監視対象とは名前の通り、様々な理由により特視による定期的な調査が入る。クティのように特視が認知しているレッド以上かつ、居場所が特定できるものは軒並みリスト入りしているらしい。
クティと持ちつ持たれつの関係を築いているのも、そういった理由だと聞いた。目の届かない場所で好き勝手されるよりは、多少の無理難題をふっかけられても目の届く範囲にいてくれた方がいい。
それがわかっているから、クティもあのような態度なのである。
久留島も職員でありながら、監視対象に入っていると先日聞いた。特殊な血筋だと聞いた後だったので納得した。
配属日、頑張りによっては普通の部署に移動できると双月は言っていたが、無理だろうなと薄々感じている。思ったよりも特視の居心地が良かったので、このままここで働き続けるのも悪くないかなという気持ちになっていることもある。配属日にくらべれば、焦りの感情はだいぶ薄れていた。

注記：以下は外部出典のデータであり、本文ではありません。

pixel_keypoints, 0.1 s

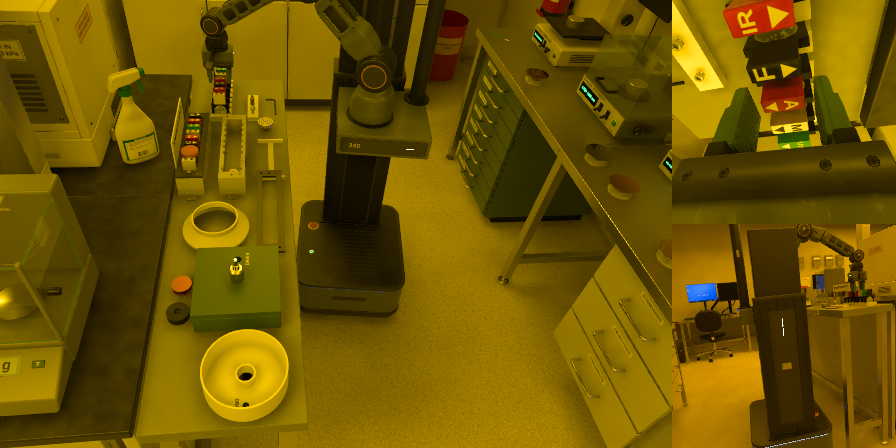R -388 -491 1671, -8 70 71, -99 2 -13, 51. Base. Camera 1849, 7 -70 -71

なにより自分がしたという契約。その内容を知るには特視にいるのが一番だ。
「黒天学園の理事長って、もしかして人間じゃないとか?」
「かろうじて人間だな」
久留島の冗談交じりの質問に返ってきたのは、なんとも言えない返事だった。かろうじてってなんだと双月を凝視すると、緒方が説明してくれた。

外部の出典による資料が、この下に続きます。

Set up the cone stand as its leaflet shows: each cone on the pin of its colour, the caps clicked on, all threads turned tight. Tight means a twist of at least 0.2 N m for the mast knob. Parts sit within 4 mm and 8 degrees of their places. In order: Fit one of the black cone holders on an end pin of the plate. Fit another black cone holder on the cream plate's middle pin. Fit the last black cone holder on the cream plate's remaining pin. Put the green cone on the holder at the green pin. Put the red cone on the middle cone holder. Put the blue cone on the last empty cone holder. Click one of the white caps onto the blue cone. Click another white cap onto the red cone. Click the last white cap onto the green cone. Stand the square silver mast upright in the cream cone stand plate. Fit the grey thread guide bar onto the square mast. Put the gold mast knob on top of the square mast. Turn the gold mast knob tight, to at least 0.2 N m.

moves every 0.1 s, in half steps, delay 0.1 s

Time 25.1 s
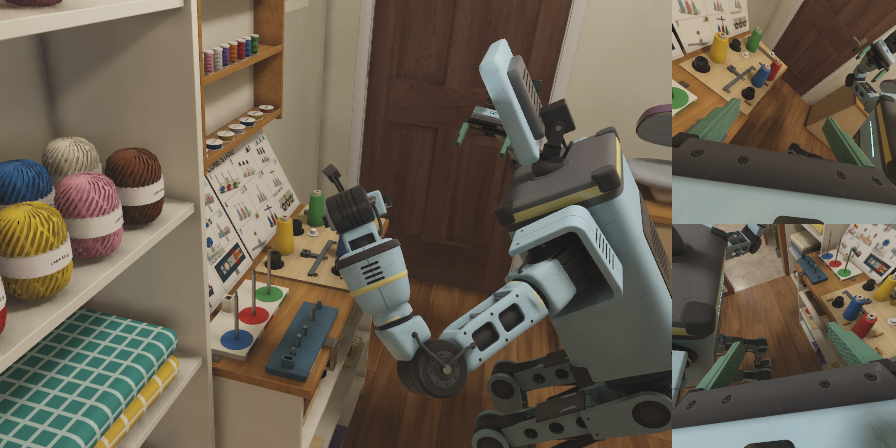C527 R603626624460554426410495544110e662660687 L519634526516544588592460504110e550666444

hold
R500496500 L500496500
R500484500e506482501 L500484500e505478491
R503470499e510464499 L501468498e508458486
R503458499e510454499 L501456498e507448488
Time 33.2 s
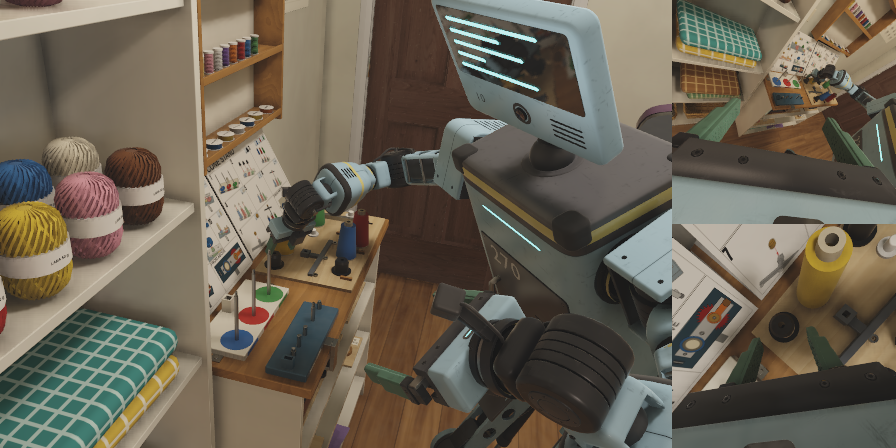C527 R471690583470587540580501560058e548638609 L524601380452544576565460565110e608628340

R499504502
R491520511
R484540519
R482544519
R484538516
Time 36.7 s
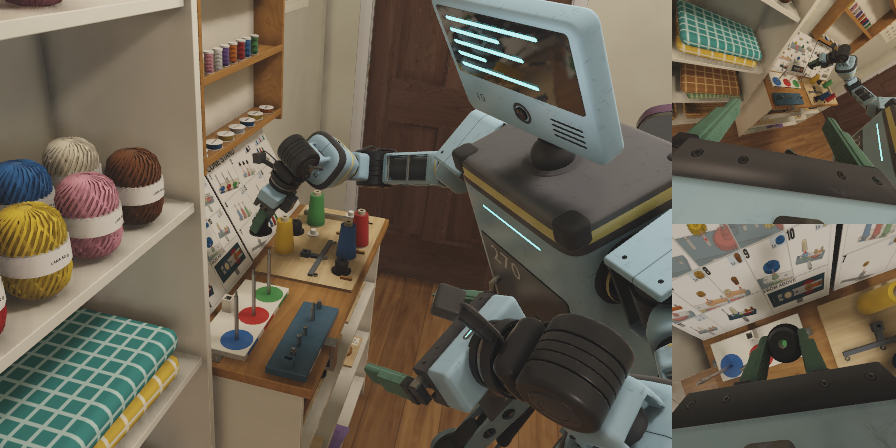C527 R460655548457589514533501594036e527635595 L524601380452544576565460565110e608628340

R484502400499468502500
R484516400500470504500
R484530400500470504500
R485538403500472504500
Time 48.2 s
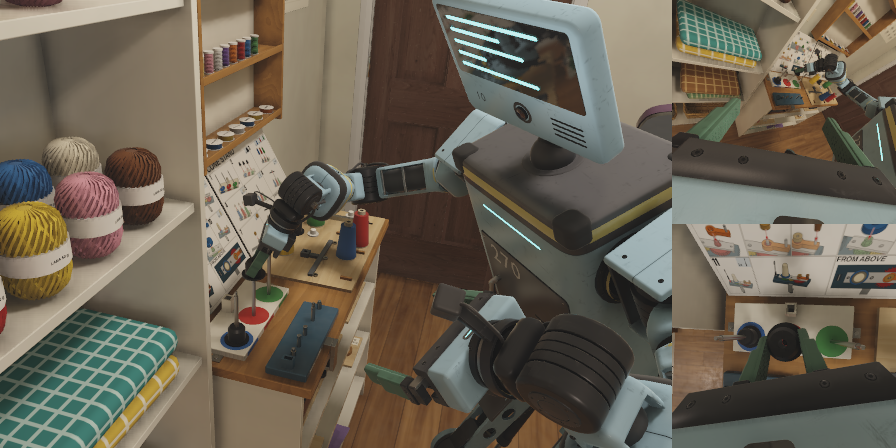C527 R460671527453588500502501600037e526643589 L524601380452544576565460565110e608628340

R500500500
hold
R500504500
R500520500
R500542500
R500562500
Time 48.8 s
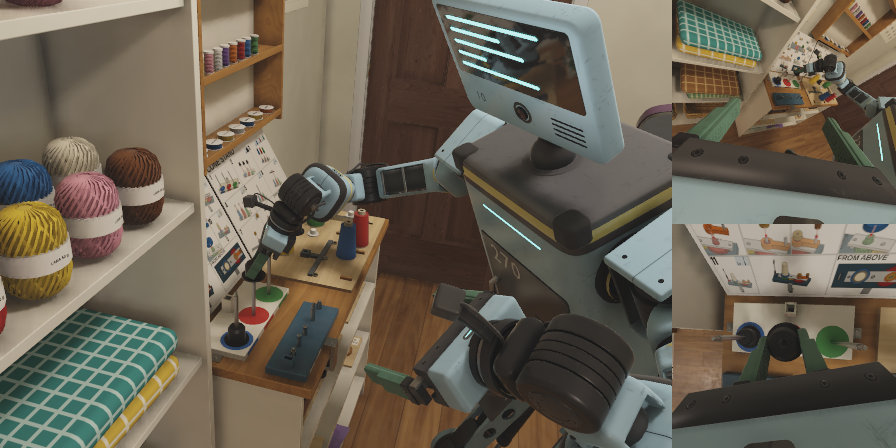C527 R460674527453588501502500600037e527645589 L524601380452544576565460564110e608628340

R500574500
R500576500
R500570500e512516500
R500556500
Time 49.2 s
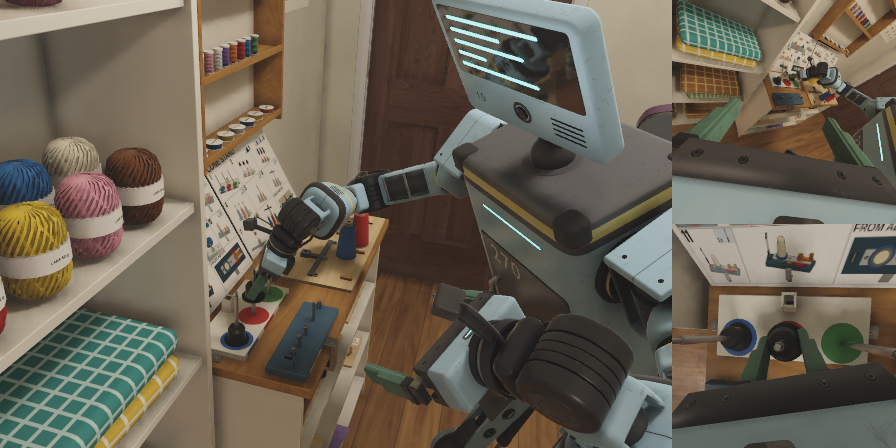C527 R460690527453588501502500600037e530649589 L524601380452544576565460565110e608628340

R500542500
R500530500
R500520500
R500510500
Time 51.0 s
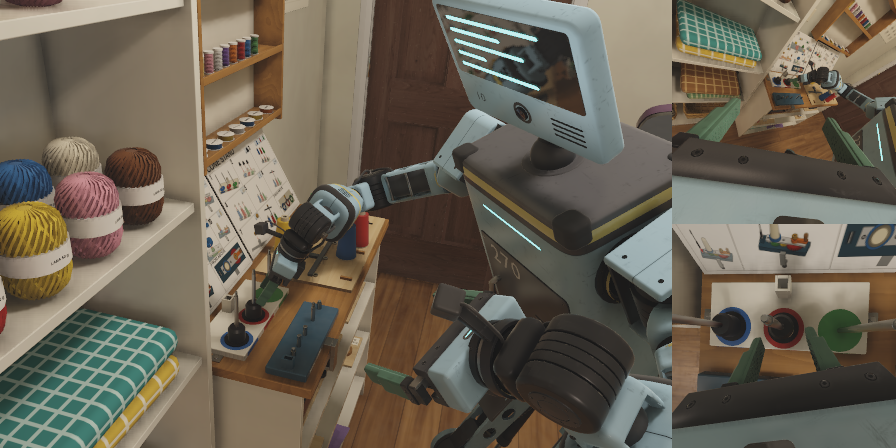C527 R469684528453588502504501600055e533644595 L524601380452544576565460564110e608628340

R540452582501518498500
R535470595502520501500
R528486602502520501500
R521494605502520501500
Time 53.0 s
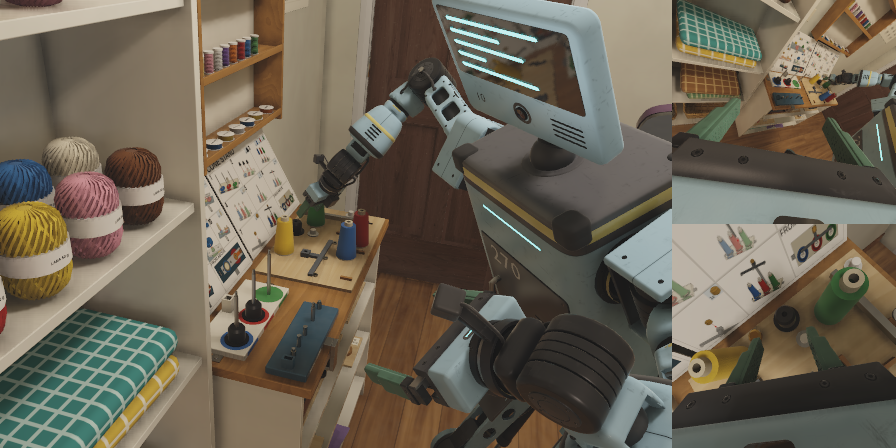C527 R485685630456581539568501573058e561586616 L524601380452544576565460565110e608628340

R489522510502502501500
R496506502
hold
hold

「あそこの理事長は、久留島と同じく特殊な家系の生まれでな。その血筋は生まれつき、外レ者に近いんだ」
「魔女に呪われた血筋だからな」
緒方の説明にさらりと付け足した双月に、黙って話を聞いていたイルと風太がぎょっとした。緒方も驚いた顔で双月を見つめているが、双月は不機嫌そうに片眉を釣り上げ、腕を組む。
「隠してもいずれ分かるだろ。資料整理してれば、いつか俺の出生にもたどり着く」
「だが、いいのか?」
「変に隠した方が面倒だろ。勘がいいやつなら、見ただけで分かるしな」
双月はそう言いながら久留島を見た。双月は久留島を勘のいい奴だと考えているようだ。久留島には全く自覚がないため首を傾げる。

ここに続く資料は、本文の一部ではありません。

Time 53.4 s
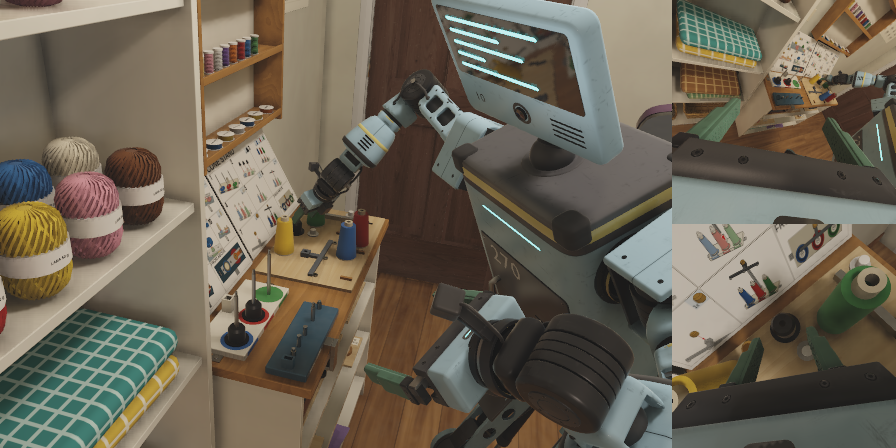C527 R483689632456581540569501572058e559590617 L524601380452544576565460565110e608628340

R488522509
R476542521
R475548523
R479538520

「俺と理事長、佐藤彰は親戚にあたる。向こうはたぶん察してるが、お互い知らないフリをしている状況だな」
彰という名はつい先日聞いた。クティとイルはその名を聞いて、あからさまに関わりたくないという反応をしていた。
ビビりなイルはともかく、クティまでとなると話が変わる。
「人間は素質、執着、切っ掛けが揃わないと外れない」
双月はそう言って指を三本立てた。
「この素質というのが一番重要なんだ。いくら執着と切っ掛けがあっても、素質がなければ外レることはない」
双月はそういうも立てた三本のうち、一本の指を握る。
「逆に言えば、素質があれば簡単に外レる。マーゴが空腹から幽霊を食べて外レたように、俺が……」
双月はそこで言葉を区切る。次に何を言おうとしたのか緒方は察したようで、止めるように双月の名を呼んだ。それでも双月は鋭い目で久留島を見つめる。その瞳には確かな決意があった。
「俺が、人を何十人も殺して外レたように」
「えっ……」
乾いた声が漏れる。イルは知っていたらしく目を伏せ、風太は知らなかったようで久留島と同じく目を見開いていた。
「言ってなかったが、俺の危険度はレッドだ」
双月は硬い表情と声でいい切った。